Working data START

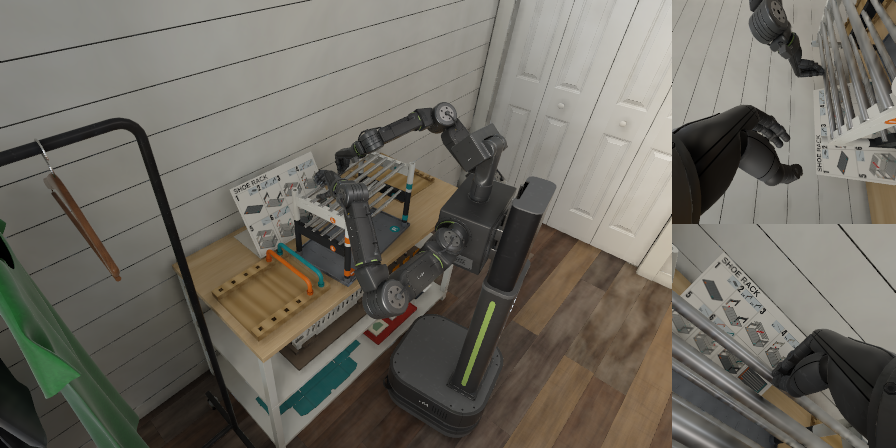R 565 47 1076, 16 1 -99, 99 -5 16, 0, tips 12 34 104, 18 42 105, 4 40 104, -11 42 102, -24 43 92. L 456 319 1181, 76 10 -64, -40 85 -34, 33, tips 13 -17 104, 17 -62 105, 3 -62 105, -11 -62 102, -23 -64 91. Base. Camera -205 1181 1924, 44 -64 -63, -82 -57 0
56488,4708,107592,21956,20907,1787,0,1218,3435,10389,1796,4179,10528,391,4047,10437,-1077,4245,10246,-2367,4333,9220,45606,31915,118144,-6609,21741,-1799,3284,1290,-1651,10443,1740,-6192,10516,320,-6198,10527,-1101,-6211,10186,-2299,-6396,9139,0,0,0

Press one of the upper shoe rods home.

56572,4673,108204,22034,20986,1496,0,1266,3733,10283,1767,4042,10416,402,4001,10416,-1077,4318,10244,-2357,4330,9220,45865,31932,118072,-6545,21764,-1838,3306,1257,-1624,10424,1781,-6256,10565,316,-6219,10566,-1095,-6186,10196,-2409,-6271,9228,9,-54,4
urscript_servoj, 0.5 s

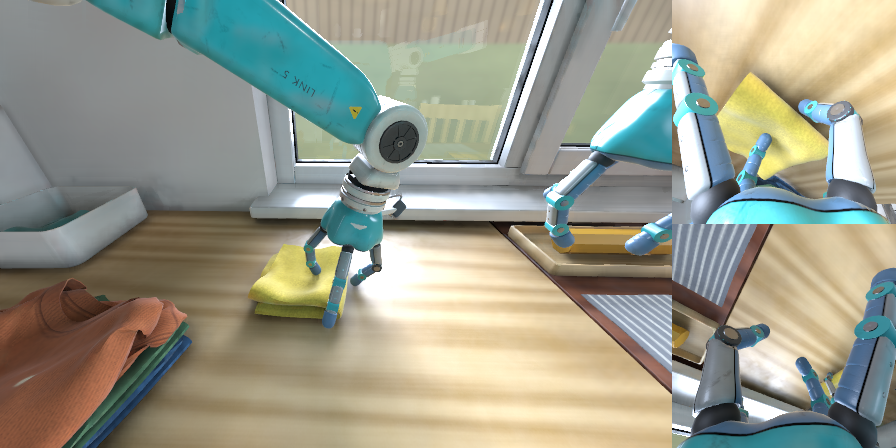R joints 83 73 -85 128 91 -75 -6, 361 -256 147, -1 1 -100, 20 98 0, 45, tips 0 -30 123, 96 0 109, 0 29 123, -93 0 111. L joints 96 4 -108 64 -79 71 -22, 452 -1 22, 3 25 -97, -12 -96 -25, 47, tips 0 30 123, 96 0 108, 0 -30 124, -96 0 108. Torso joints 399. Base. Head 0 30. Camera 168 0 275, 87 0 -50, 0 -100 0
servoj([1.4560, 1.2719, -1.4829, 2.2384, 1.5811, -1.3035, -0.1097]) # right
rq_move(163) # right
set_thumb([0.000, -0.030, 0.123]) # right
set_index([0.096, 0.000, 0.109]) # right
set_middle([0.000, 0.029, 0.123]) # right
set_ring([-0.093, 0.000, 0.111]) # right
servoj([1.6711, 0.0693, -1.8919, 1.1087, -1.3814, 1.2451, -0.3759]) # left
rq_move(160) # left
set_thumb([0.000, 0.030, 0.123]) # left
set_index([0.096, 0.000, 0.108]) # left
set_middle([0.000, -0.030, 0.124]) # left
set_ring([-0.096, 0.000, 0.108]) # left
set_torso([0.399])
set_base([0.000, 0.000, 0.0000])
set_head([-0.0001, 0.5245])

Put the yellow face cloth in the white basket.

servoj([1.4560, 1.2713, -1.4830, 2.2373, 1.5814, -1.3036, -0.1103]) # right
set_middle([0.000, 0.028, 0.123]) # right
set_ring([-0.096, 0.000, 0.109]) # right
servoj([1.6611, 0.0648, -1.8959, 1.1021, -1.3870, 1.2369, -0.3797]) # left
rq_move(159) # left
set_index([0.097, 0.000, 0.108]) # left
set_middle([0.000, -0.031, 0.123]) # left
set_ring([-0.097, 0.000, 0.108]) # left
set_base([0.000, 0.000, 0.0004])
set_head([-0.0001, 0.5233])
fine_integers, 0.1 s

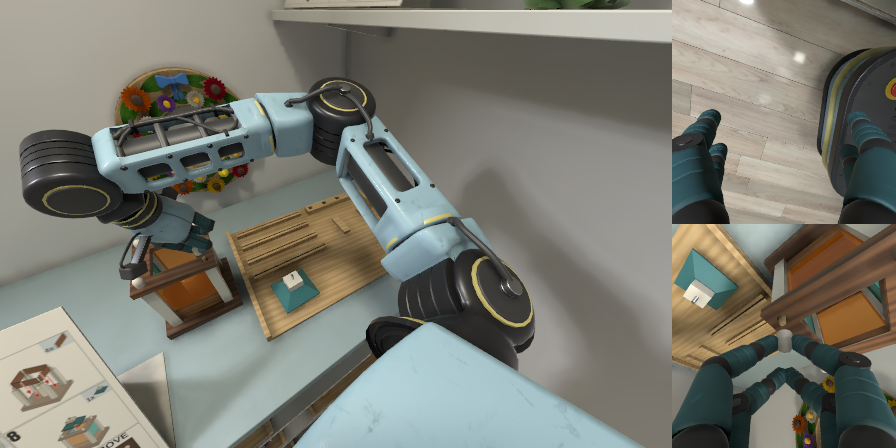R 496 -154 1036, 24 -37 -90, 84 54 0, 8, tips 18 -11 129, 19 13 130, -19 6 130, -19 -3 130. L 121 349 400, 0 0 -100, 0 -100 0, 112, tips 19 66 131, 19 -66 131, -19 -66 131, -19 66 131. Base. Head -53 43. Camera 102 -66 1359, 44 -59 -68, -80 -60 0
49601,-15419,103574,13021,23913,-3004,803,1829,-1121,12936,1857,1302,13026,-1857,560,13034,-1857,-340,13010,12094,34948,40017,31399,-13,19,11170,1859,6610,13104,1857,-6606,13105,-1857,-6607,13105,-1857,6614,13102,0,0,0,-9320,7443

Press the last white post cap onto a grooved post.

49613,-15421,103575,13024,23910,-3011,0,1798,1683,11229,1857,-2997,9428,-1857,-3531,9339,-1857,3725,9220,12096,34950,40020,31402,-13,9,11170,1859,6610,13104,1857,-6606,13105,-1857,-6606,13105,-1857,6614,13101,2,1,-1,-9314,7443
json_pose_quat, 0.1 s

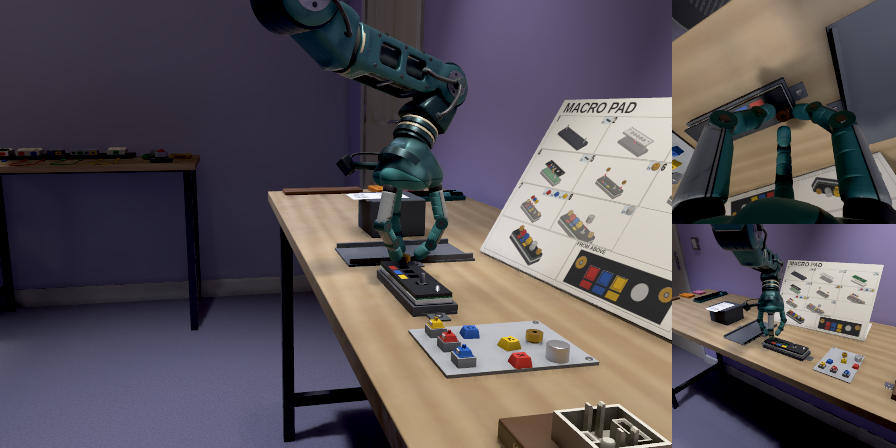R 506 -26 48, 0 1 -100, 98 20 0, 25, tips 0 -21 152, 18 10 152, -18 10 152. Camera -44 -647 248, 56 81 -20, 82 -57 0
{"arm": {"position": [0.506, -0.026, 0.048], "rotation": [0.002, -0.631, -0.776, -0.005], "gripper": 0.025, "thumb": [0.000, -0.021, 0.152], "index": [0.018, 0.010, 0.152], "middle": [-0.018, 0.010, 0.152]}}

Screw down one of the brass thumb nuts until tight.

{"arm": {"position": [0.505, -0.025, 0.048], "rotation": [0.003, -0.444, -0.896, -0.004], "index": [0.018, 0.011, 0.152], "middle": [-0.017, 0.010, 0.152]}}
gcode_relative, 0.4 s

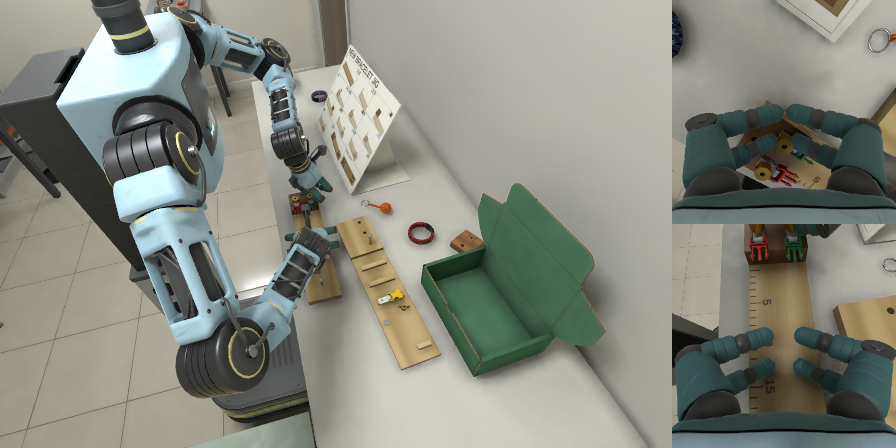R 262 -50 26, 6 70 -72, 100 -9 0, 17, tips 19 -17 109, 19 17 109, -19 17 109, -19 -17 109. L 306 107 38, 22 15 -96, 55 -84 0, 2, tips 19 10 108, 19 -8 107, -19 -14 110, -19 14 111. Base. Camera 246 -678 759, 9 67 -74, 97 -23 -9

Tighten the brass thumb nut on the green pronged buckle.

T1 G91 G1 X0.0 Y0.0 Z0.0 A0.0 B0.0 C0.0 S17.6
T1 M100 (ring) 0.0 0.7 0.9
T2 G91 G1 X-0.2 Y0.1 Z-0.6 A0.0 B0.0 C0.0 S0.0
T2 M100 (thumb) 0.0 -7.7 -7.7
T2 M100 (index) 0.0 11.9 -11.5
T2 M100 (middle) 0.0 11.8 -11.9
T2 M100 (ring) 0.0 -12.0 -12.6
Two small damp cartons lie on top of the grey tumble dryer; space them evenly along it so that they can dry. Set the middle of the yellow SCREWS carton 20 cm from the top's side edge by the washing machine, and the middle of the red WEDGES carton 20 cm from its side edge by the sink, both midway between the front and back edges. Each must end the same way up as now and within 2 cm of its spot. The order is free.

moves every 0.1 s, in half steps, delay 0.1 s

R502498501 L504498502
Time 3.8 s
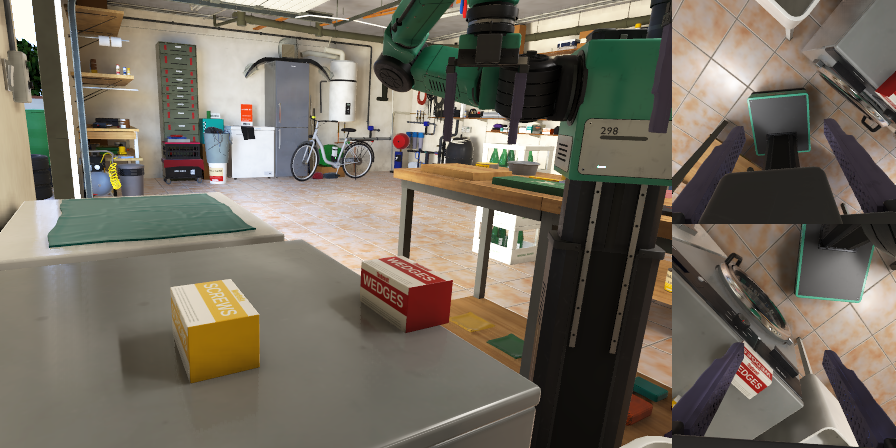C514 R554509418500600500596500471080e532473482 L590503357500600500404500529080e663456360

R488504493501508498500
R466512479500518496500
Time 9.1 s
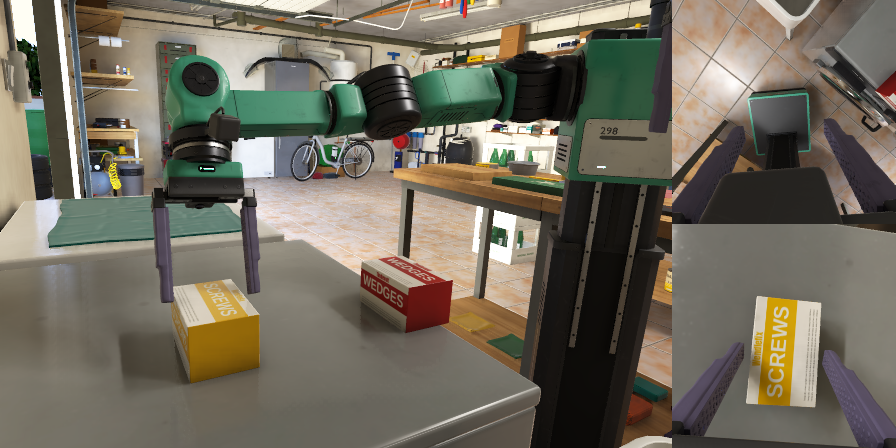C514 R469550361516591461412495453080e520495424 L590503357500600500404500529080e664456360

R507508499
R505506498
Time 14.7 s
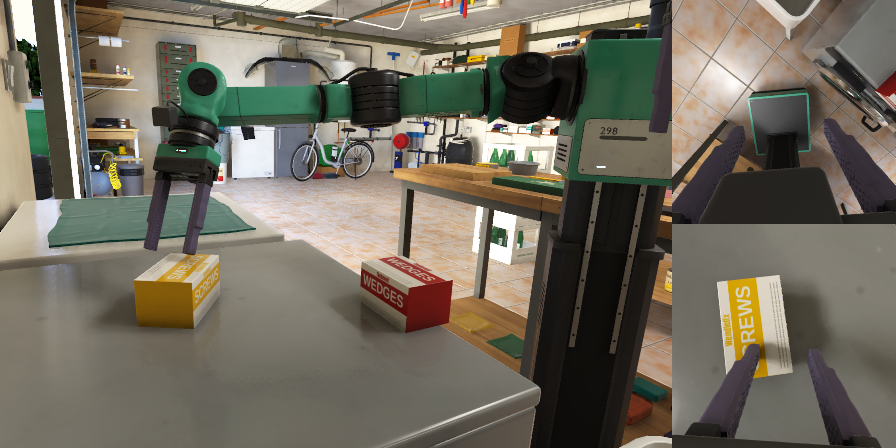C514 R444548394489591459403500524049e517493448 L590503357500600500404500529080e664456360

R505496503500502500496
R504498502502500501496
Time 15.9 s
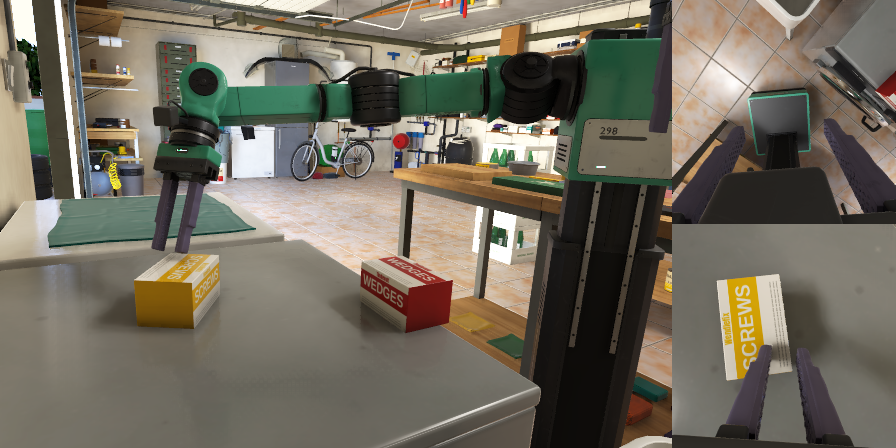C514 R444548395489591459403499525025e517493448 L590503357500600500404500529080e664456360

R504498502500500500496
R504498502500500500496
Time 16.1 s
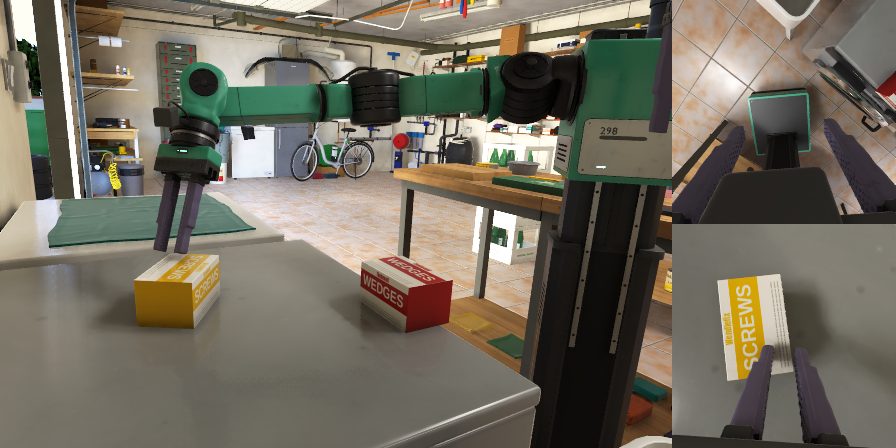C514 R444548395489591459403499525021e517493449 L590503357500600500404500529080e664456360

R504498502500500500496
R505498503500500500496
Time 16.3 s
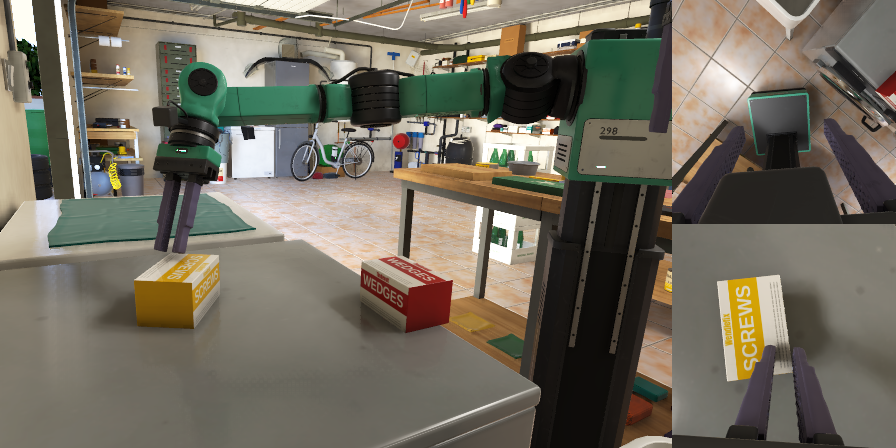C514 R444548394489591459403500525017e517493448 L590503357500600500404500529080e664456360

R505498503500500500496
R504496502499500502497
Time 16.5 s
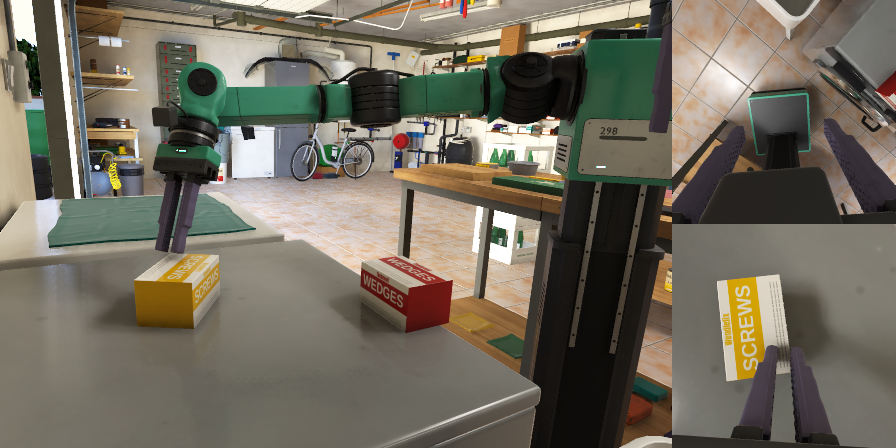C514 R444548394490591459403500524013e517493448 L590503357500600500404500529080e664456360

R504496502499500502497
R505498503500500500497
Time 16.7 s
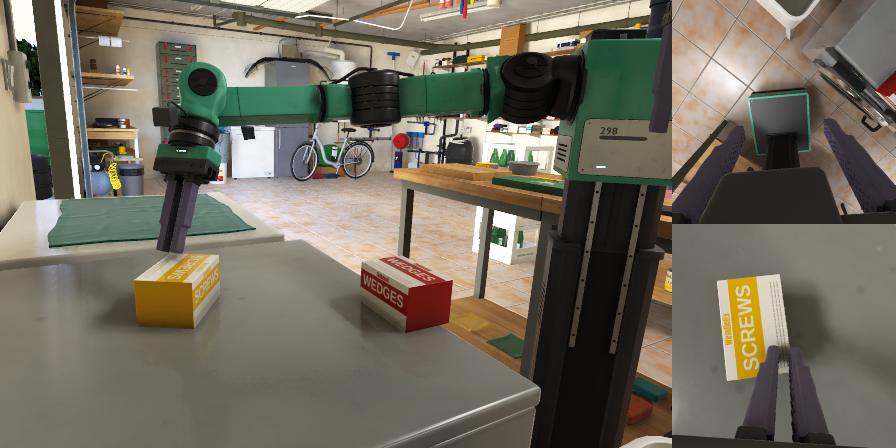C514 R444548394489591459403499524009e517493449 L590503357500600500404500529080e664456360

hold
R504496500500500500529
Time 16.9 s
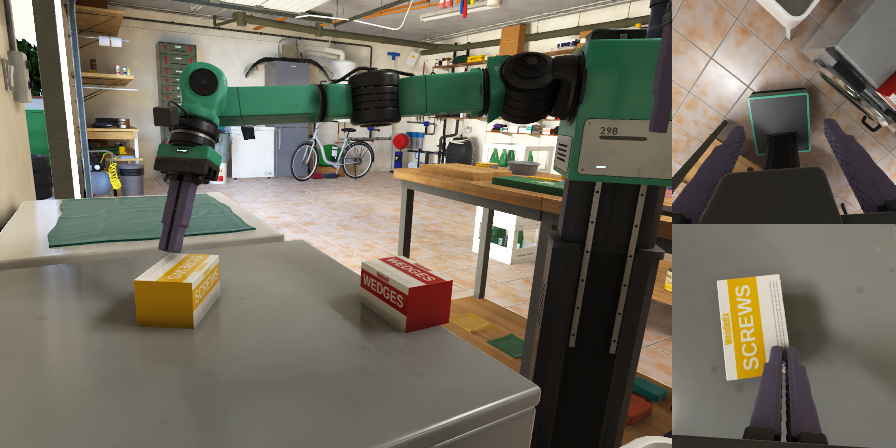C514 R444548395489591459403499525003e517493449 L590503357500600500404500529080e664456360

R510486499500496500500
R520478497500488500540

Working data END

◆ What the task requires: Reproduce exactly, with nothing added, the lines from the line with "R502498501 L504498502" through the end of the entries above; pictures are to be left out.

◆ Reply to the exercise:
R502498501 L504498502
Time 3.8 s
C514 R554509418500600500596500471080e532473482 L590503357500600500404500529080e663456360

R488504493501508498500
R466512479500518496500
Time 9.1 s
C514 R469550361516591461412495453080e520495424 L590503357500600500404500529080e664456360

R507508499
R505506498
Time 14.7 s
C514 R444548394489591459403500524049e517493448 L590503357500600500404500529080e664456360

R505496503500502500496
R504498502502500501496
Time 15.9 s
C514 R444548395489591459403499525025e517493448 L590503357500600500404500529080e664456360

R504498502500500500496
R504498502500500500496
Time 16.1 s
C514 R444548395489591459403499525021e517493449 L590503357500600500404500529080e664456360

R504498502500500500496
R505498503500500500496
Time 16.3 s
C514 R444548394489591459403500525017e517493448 L590503357500600500404500529080e664456360

R505498503500500500496
R504496502499500502497
Time 16.5 s
C514 R444548394490591459403500524013e517493448 L590503357500600500404500529080e664456360

R504496502499500502497
R505498503500500500497
Time 16.7 s
C514 R444548394489591459403499524009e517493449 L590503357500600500404500529080e664456360

hold
R504496500500500500529
Time 16.9 s
C514 R444548395489591459403499525003e517493449 L590503357500600500404500529080e664456360

R510486499500496500500
R520478497500488500540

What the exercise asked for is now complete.